Psychology is the study of all aspects of behaviour and mental processes. It includes topics such as how the brain works, how our memory is organised, how people interact in groups and how children learn about the world. Because of its breadth, virtually everyone can find something in psychology that is of interest to them. Psychology has links to the natural sciences, the social sciences and the arts, and leads to a variety of career opportunities. Professional psychologists work in the areas of clinical psychology, educational psychology, organisational psychology, forensic psychology, counselling psychology and health psychology.
Questions about Psychology.
Frequently asked questions by students about studying psychology in UCD.

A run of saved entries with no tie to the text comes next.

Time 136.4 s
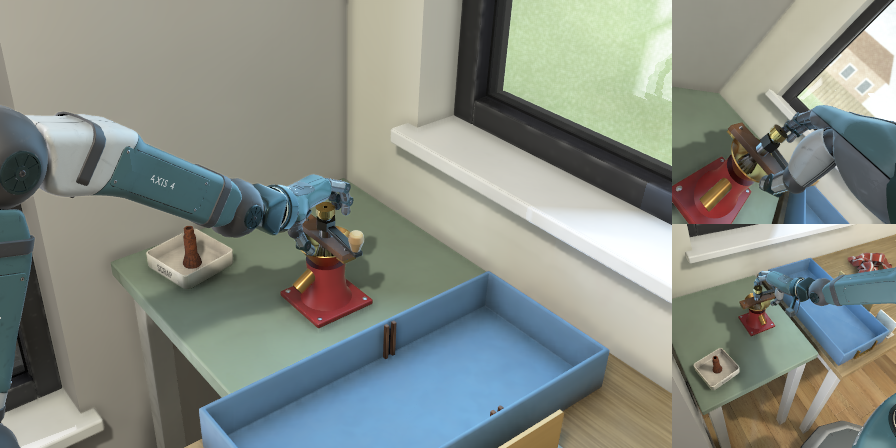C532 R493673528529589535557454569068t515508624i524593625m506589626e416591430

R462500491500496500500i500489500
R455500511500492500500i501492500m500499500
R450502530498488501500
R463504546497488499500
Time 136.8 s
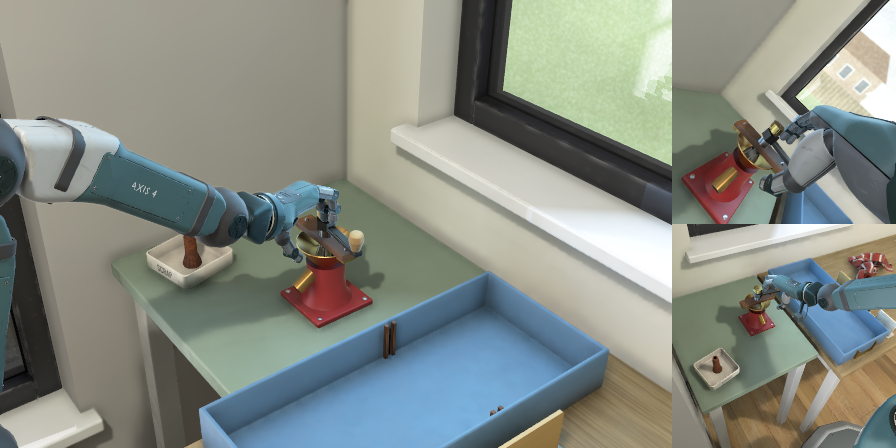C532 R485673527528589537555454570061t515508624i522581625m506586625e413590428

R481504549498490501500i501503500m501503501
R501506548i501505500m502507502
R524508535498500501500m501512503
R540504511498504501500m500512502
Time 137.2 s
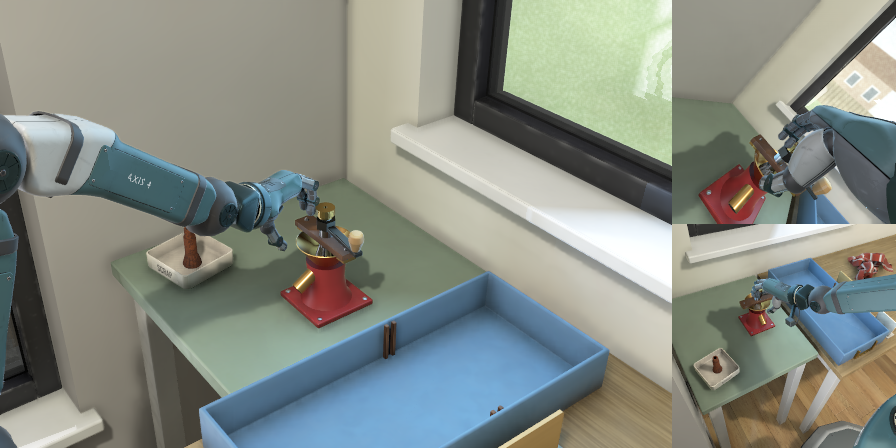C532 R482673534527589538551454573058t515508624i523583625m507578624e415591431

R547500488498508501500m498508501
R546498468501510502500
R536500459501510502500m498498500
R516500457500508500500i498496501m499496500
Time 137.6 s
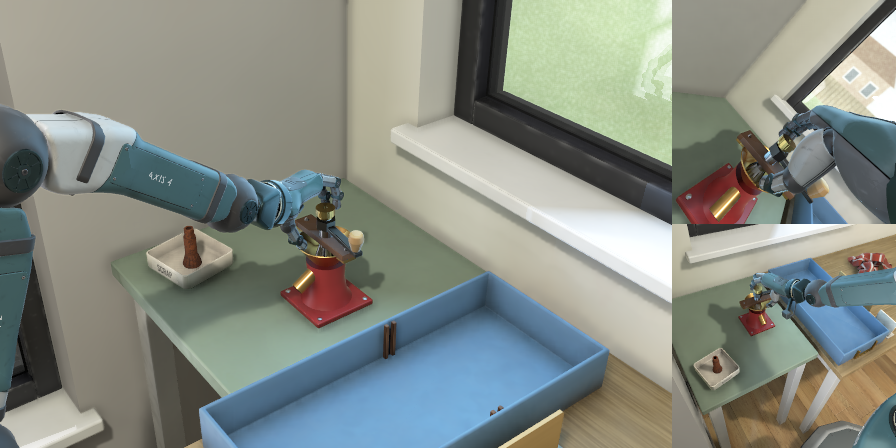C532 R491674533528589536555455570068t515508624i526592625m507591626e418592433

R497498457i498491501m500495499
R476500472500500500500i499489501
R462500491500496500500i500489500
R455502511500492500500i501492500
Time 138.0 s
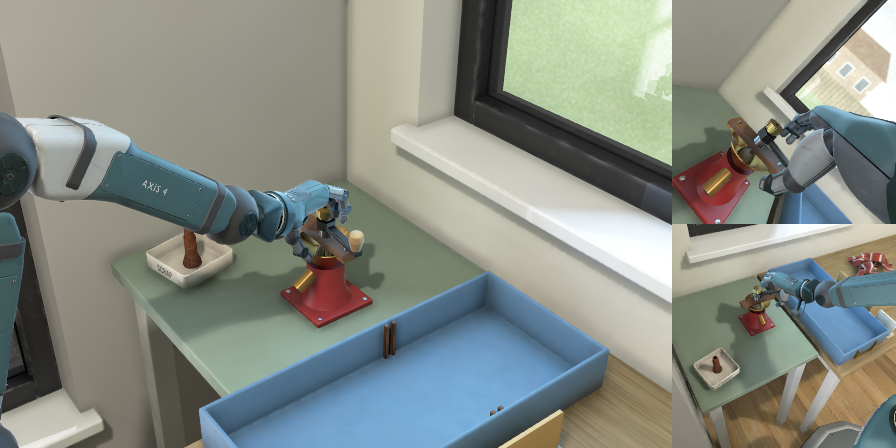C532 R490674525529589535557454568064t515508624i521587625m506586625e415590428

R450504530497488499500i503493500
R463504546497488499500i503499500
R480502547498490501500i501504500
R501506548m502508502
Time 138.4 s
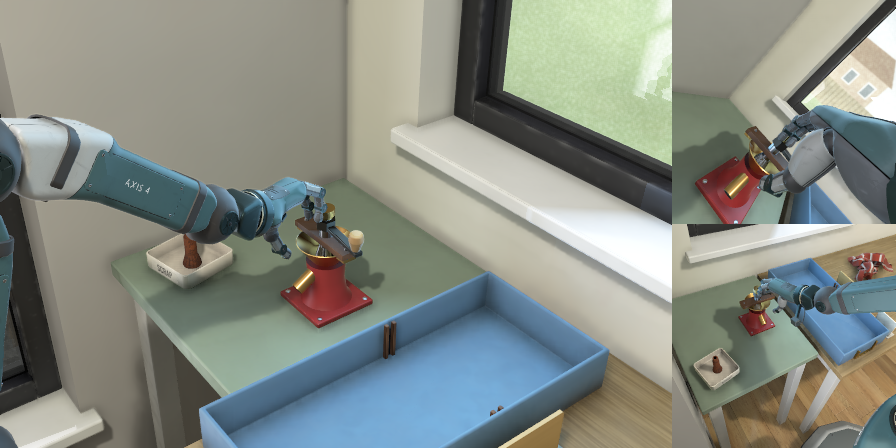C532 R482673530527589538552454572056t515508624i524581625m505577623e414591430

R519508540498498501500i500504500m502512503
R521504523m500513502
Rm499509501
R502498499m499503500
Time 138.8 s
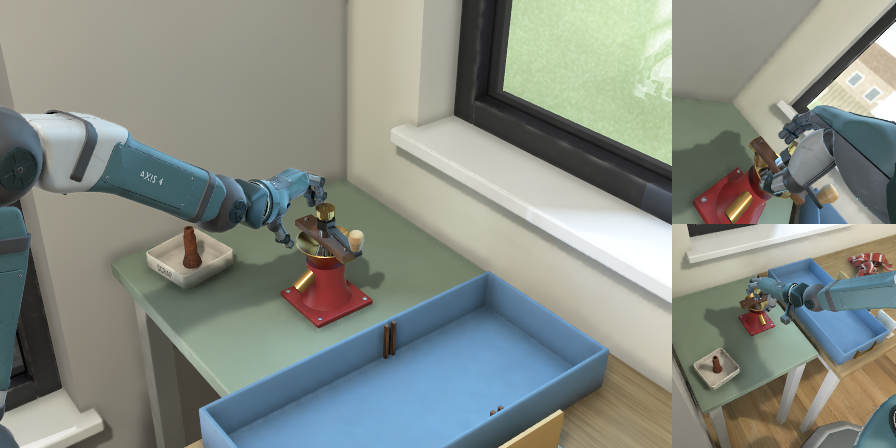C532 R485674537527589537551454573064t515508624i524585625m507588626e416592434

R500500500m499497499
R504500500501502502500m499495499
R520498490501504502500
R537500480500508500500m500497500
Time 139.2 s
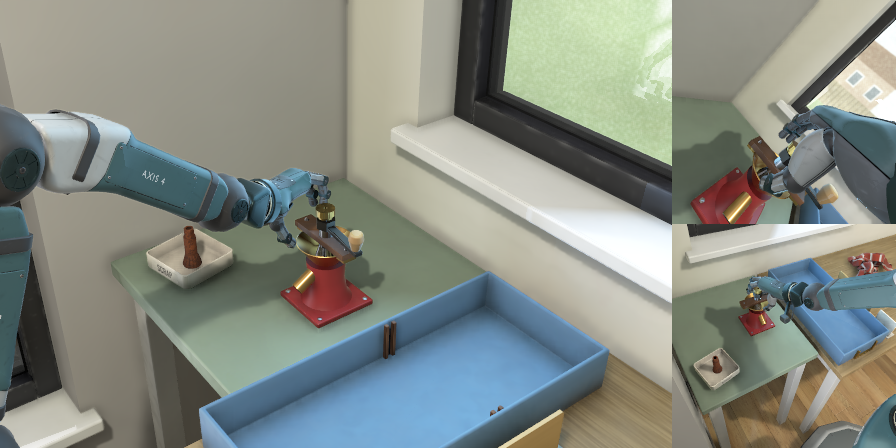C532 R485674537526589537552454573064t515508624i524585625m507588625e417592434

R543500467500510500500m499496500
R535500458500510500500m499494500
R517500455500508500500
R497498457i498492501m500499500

There are several differences but one of the most important is the training that psychologists, psychiatrists and psychoanalysts have. Psychology is an independent discipline which is taught in universities and colleges. A psychologist is someone who holds at least a BA or BSc in psychology which is accredited by a national psychology association such as the Psychological Society of Ireland (PSI). More often than not, a professional psychologist will also hold a masters or doctoral degree in a specialist area of psychology, such as clinical psychology. A psychiatrist, in contrast, has a primary degree in medicine (rather than psychology) and a specialist postgraduate qualification in psychiatry. Psychiatry is therefore a branch of medicine. Psychoanalysis is a particular approach to psychotherapy, and this approach falls within a psychotherapeutic tradition founded by Sigmund Freud. While all psychologists, psychiatrists and psychotherapists learn something about Freud’s work during their training, only a minority undergo additional specialist training in psychoanalysis to become qualified to practice as psychoanalysts. You can find out more information about psychology at the PSI website. More information about psychiatry is available at the College of Psychiatry Ireland website. Information about psychotherapy in Ireland is available at the Irish Council of Psychotherapy (ICP) website.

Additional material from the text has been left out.